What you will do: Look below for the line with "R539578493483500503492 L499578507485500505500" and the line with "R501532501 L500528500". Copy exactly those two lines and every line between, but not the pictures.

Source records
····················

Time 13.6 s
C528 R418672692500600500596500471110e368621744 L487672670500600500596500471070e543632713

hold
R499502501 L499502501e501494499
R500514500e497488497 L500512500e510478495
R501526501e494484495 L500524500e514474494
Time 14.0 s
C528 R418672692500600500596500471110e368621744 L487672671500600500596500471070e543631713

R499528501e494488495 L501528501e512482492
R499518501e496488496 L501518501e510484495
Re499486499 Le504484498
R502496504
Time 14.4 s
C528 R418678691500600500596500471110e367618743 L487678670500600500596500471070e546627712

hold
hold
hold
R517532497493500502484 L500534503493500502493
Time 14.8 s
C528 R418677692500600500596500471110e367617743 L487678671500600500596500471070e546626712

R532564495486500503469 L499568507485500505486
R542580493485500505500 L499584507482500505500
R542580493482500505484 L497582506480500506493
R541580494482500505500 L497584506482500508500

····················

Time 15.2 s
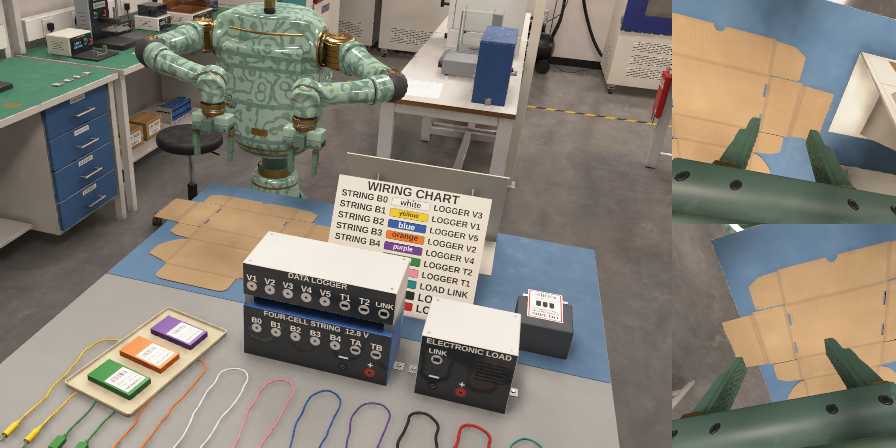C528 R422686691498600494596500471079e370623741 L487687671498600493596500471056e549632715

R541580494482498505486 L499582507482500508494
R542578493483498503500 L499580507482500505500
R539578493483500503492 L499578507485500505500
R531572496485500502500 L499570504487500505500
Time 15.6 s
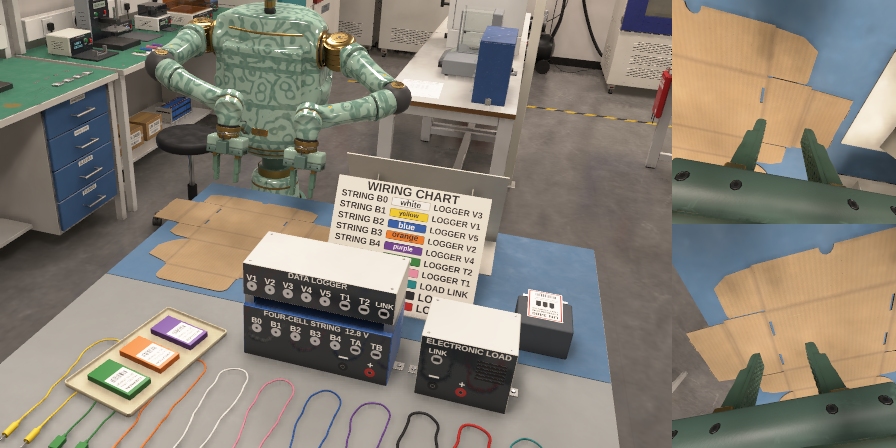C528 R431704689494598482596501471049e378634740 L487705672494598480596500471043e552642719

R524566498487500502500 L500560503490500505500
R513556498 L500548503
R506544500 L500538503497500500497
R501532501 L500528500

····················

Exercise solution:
R539578493483500503492 L499578507485500505500
R531572496485500502500 L499570504487500505500
Time 15.6 s
C528 R431704689494598482596501471049e378634740 L487705672494598480596500471043e552642719

R524566498487500502500 L500560503490500505500
R513556498 L500548503
R506544500 L500538503497500500497
R501532501 L500528500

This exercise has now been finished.